Il y a quelques semaines, un huissier est venu me délivrer une « citation à expert devant la cour d’assises ». Je suis appelé à témoigner en personne, c’est ce qui est inscrit. Ouf, c’est la cour d’assises de mon département. La dernière fois c’était à l’autre bout de la France. Je regarde les dates : mince, ça coince, entre les cours aux étudiants et des réunions prévues depuis plusieurs mois.

L’affaire ? Ah, oui, je me souviens. Quelques années auparavant, j’ai été désigné dans ce dossier pour analyser le contenu d’un ordinateur et y retrouver des vidéos tournées par l’accusé. Sale affaire. Les victimes sont des adolescents, encore enfants au moment des faits reprochés. Des faits graves.

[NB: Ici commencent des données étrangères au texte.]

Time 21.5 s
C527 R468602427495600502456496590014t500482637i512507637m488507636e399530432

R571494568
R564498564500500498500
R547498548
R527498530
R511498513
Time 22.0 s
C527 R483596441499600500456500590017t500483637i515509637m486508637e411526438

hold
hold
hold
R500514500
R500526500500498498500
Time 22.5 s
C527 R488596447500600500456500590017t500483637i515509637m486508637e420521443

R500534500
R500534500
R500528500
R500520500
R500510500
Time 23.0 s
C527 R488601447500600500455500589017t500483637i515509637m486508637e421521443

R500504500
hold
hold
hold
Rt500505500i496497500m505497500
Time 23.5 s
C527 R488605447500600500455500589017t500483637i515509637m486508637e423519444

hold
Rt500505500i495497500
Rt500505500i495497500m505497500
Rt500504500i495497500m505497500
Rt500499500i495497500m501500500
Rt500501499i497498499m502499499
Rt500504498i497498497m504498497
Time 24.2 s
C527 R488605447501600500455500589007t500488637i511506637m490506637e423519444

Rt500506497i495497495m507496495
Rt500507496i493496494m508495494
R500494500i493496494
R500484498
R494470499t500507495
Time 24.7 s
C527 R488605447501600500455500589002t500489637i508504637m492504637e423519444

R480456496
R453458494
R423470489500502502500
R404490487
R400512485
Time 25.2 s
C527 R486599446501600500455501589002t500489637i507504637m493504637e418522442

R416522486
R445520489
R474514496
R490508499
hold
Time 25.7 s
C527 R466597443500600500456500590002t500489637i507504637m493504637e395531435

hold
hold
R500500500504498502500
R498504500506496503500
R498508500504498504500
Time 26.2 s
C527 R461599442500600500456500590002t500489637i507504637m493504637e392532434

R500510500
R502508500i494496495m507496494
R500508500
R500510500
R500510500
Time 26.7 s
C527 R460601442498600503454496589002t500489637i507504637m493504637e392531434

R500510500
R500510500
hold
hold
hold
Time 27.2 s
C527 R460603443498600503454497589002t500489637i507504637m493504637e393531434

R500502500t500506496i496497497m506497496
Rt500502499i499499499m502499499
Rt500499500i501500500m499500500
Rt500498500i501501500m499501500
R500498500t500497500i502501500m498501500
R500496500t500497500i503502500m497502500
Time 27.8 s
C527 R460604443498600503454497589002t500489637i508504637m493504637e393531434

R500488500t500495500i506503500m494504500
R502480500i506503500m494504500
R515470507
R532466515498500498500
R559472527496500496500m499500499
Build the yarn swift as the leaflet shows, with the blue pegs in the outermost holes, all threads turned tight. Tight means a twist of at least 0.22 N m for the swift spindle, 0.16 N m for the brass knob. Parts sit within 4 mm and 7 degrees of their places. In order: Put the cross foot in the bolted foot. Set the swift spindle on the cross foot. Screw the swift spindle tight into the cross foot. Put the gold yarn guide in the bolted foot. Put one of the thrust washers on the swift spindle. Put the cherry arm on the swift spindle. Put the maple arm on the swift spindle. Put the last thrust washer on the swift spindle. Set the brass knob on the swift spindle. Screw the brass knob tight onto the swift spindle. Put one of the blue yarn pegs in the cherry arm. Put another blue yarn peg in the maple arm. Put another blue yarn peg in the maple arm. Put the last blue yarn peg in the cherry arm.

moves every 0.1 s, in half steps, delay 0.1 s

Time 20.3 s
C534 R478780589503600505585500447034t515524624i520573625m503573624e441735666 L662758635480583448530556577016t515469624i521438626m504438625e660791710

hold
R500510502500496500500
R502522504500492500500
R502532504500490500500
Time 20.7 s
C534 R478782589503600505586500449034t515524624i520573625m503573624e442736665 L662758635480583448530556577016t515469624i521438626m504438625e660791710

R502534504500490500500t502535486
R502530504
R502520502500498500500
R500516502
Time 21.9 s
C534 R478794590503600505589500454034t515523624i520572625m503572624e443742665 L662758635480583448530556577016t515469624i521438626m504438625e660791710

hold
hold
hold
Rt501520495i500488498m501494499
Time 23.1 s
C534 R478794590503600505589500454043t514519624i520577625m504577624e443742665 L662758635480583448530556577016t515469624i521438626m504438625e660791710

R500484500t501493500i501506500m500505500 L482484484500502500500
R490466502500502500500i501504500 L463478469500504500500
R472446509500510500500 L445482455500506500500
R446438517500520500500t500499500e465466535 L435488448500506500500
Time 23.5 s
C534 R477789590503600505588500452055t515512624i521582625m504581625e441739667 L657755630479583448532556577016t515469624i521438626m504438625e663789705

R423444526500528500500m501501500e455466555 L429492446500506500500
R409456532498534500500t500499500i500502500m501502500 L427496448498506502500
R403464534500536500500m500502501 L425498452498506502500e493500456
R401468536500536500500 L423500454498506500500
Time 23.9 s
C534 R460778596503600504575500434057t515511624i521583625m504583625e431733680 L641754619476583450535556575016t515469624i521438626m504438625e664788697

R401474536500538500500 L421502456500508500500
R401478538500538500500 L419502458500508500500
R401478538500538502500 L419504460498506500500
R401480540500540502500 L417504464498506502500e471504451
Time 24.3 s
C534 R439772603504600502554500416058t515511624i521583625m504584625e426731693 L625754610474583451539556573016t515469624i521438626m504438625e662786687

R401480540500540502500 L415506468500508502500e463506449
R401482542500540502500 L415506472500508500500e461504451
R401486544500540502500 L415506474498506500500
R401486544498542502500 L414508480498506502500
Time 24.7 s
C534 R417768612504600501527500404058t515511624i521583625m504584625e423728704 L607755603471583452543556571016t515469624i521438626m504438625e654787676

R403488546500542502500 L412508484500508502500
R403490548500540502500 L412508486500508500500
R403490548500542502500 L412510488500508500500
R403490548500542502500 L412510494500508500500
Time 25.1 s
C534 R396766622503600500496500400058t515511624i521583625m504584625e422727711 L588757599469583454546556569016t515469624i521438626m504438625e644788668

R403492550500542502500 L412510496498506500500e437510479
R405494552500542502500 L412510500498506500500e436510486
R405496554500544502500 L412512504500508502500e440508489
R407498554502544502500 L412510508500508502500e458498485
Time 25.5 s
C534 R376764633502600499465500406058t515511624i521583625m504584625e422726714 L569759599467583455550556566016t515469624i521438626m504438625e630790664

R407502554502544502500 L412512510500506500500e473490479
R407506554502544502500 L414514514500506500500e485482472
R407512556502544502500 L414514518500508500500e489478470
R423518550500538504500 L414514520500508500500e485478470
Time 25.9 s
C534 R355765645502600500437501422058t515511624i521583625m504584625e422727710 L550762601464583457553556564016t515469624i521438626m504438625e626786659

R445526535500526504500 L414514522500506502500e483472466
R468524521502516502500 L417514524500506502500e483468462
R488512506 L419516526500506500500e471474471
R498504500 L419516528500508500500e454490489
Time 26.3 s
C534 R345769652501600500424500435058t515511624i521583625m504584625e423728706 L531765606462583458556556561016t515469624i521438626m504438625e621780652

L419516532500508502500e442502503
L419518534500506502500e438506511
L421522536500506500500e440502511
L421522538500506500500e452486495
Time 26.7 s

Après les copies d’usage, et au premier abord, l’ordinateur était vierge de vidéos. Puis j’ai utilisé mes outils fétiches, comme Defrazer du NFI. Une par une, des vidéos sont reconstituées par les outils. Cela a pris des heures, des jours. Elles étaient toutes effacées, présentes uniquement sous forme de traces. Les vidéos n’ont plus de nom, le système de fichier les a oubliés. C’est donc moi qui les nomme, car il faut bien qualifier le contenu, décrire l’insoutenable.

Je sais que je n’ai pas retrouvé toutes les vidéos, que certaines sont incomplètes, que la plupart n’ont pas le son associé. Mais il n’y a pas à se méprendre : l’accusé est sur les vidéos, les petits garçons aussi. Ce qui était la parole d’un jeune garçon sur un procès-verbal d’audition devenait la réalité devant mes yeux. Je me suis alors rendu compte que seul l’accusé et moi avions vu ces vidéos.

Je dissipe mes souvenirs et contacte le greffe de la cour d’assises. Revenons sur Terre. Par chance la date et l’heure prévues pour l’audition tombent dans un créneau horaire libre. Dans le passé, il m’est déjà arrivé de faire changer la date ou l’heure d’audition. Tant que l’on s’y prend suffisamment tôt, et que l’ordonnancement des auditions est flexible, le greffe est conciliant.

Puis je m’enquiers du nom du président de la cour. Une question me dérange : dois-je présenter les vidéos aux jurés ? En effet ces vidéos sont présentes dans le rapport, sous forme d’annexes numériques, mais les jurés n’en ont pas connaissance. Ni du rapport d’ailleurs. Le greffier m’explique que la salle d’audience est toute neuve et que l’on peut projeter sur trois écrans (deux en face des jurés, un derrière eux), et m’indique le nom et le téléphone du magistrat.

Avant de l’appeler je ressors le rapport de mes archives. Le dossier comporte beaucoup de dates, d’éléments techniques. Je me replonge dans l’affaire, me remémore ces détails troublants comme ces courriers de l’accusé vers ses victimes, ou ses navigations Internet.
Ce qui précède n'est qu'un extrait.